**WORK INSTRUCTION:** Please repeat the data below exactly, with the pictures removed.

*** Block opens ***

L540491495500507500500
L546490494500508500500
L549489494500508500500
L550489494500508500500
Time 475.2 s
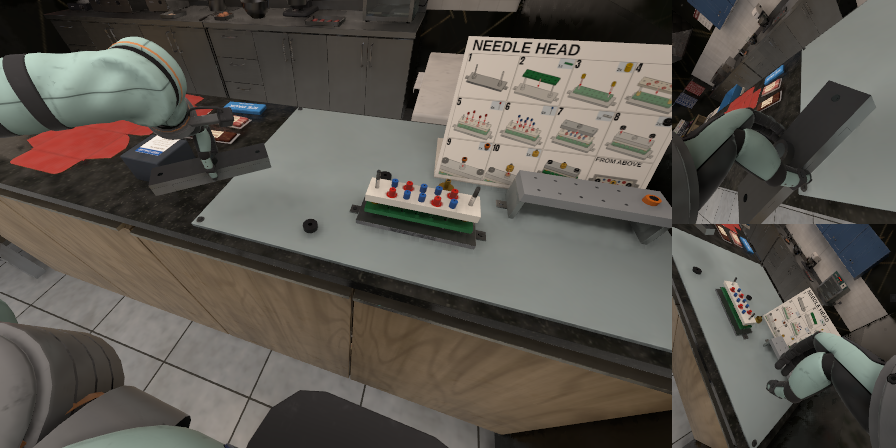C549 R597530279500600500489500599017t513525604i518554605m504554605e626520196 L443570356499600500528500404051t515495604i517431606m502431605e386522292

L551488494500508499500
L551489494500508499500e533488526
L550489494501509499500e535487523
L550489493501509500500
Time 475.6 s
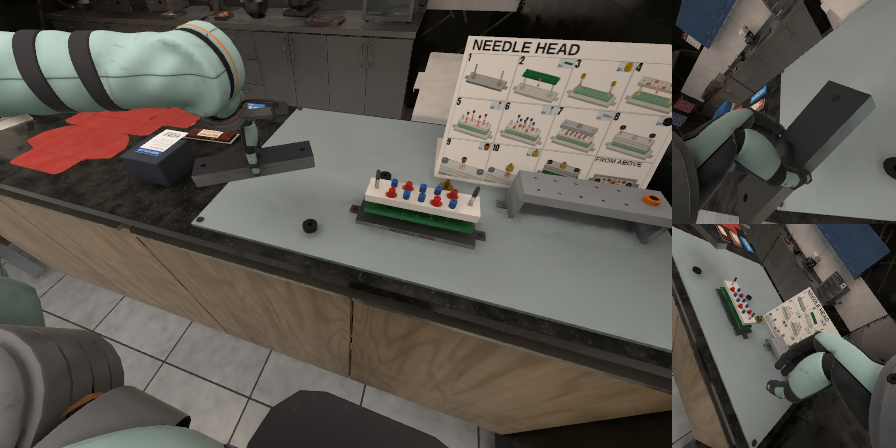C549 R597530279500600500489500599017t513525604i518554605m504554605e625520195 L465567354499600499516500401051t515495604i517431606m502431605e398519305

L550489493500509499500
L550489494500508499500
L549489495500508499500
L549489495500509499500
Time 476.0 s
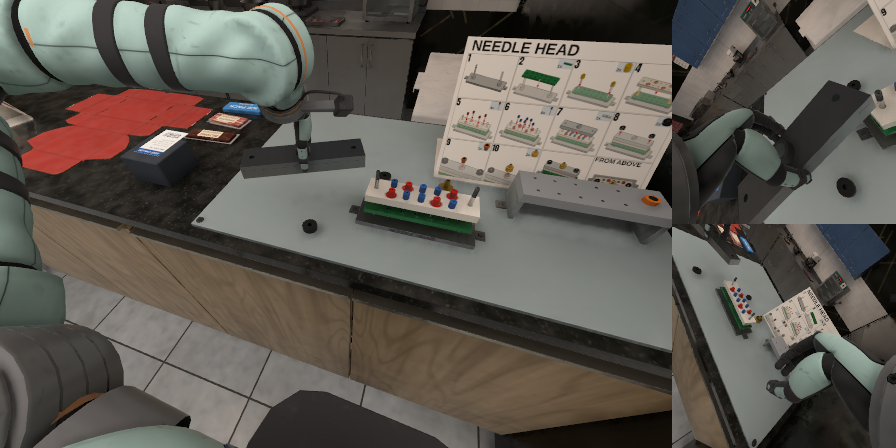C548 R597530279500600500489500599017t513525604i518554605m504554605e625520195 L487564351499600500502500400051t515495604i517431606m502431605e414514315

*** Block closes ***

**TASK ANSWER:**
L540491495500507500500
L546490494500508500500
L549489494500508500500
L550489494500508500500
Time 475.2 s
C549 R597530279500600500489500599017t513525604i518554605m504554605e626520196 L443570356499600500528500404051t515495604i517431606m502431605e386522292

L551488494500508499500
L551489494500508499500e533488526
L550489494501509499500e535487523
L550489493501509500500
Time 475.6 s
C549 R597530279500600500489500599017t513525604i518554605m504554605e625520195 L465567354499600499516500401051t515495604i517431606m502431605e398519305

L550489493500509499500
L550489494500508499500
L549489495500508499500
L549489495500509499500
Time 476.0 s
C548 R597530279500600500489500599017t513525604i518554605m504554605e625520195 L487564351499600500502500400051t515495604i517431606m502431605e414514315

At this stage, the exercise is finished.